| I don't think you see the point :) The point is that there is, in essence, no point. That's the same as the point of working on a Bonzai tree. It has no point except that you can come to inner/outer peace and beauty. If you read carefully you see that actually I see 'few hours per week', so there is no mentioning of 'trade all the knowledge'; you are not going to work on ancient stuff fulltime. For children you might be right; I just know what I was like and what the kids I hung out with were like; I grew up in the 80ties and significant parts of that I spent disassembling, soldering, recreating and such of OLD (50-60s) radio's. Because they are EASY to understand and master. My issue with PyGame for children (versus for instance an Arduino kid, Rasberry PI or Xgamestation or, much cheaper and better documented, an ancient computer) is that I have seen many kids growing up like that (replace PyGame with VB or HTML) and they don't have A CLUE how a computer works. And when they try to learn that, it is hard to make that step from this, basically, blackbox system to how it actually works. You got that, but many don't. But yes, I'm biased, I just know quite a few people who followed me and are happy with it; I just summed up stuff I/we get from that. I'm probably just crazy :) And I do know you can do this in JS too but people just don't because their computeres are powerful enough to do it with a ton of fancy libs and tools.

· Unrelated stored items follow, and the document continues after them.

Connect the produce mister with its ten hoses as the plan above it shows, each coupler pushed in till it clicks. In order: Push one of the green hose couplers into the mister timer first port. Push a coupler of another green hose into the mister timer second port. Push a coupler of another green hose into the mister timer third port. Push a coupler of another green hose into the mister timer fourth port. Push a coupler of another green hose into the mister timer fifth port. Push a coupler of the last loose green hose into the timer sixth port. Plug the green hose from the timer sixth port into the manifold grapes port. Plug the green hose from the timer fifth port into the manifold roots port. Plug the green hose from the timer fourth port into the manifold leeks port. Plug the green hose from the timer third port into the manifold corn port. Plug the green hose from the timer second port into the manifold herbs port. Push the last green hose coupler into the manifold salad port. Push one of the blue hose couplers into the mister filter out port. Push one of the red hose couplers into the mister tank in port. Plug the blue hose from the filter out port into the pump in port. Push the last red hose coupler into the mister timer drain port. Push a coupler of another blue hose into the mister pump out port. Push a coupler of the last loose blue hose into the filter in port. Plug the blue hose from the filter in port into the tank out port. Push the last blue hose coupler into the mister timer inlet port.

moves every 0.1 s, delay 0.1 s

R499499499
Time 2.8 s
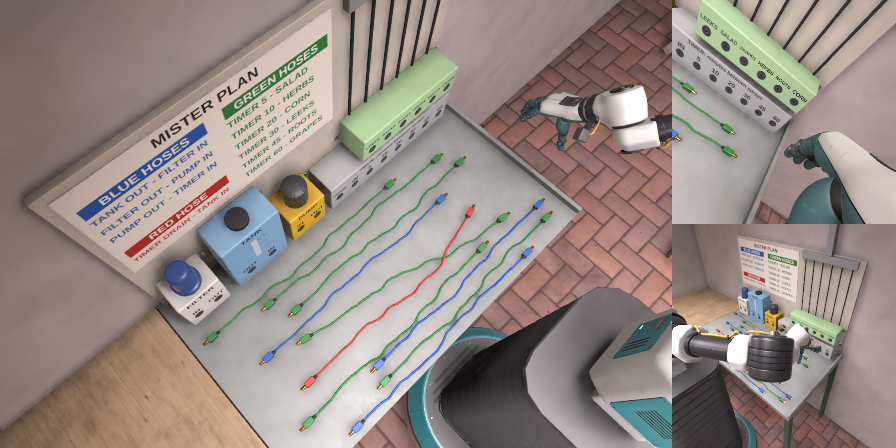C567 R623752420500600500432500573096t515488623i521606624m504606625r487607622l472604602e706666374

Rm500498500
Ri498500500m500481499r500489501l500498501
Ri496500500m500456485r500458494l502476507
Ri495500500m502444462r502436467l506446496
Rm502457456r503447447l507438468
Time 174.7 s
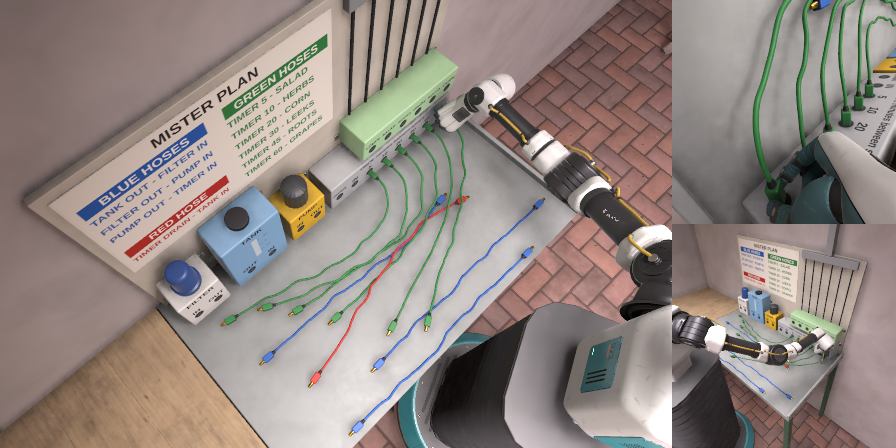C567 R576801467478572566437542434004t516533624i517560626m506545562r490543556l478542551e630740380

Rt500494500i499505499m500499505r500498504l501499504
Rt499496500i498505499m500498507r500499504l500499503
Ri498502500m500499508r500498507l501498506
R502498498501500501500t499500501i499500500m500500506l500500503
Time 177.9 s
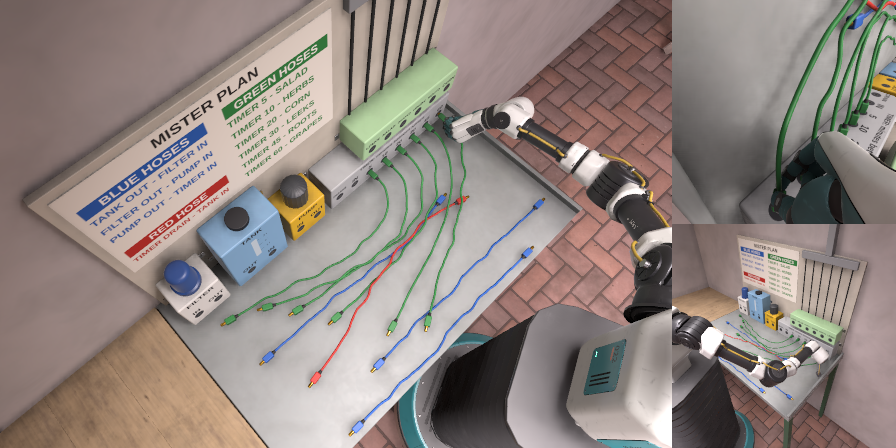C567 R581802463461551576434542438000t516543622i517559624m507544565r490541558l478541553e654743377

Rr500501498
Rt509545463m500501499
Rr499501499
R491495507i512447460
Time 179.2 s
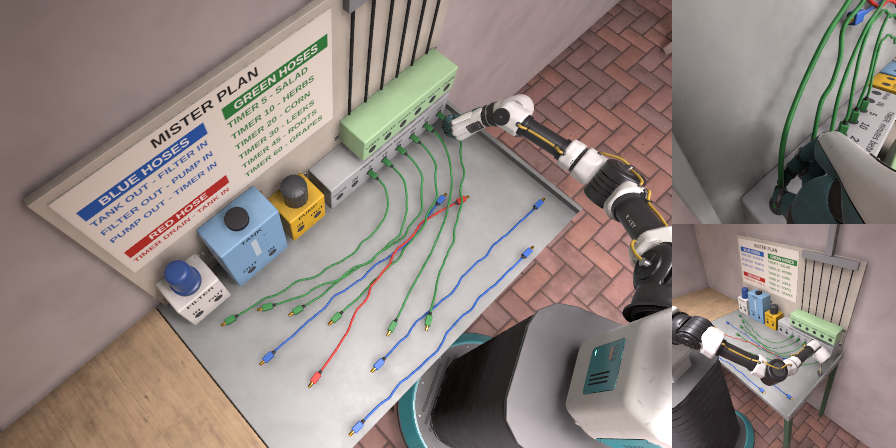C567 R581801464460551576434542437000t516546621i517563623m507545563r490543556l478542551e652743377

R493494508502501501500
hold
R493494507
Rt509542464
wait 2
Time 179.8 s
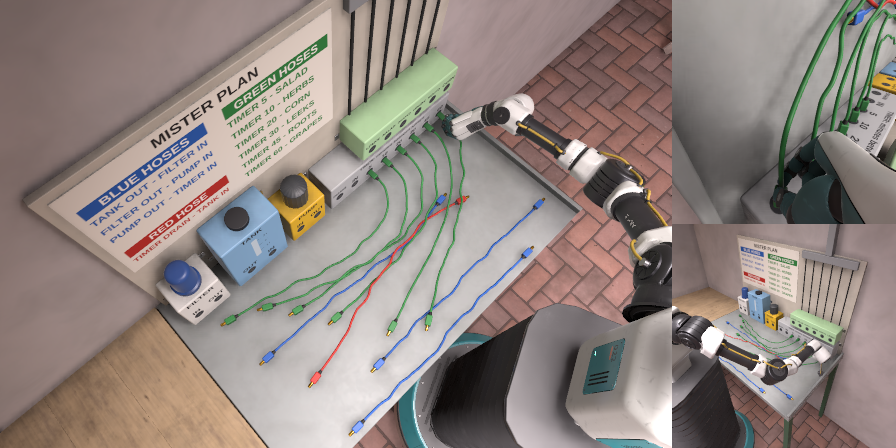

In my experience it ends up people (and yes there are exceptions; you are probably one of them) just being lazy. |
Well, if there is truthfully no point, you could replace working on an ancient computer with actually working on a Bonzai tree, or a rock garden, etc.
But I would assume you meant more "There is no point, aside from gaining an appreciate for how machines worked in an older, more basic form" heh.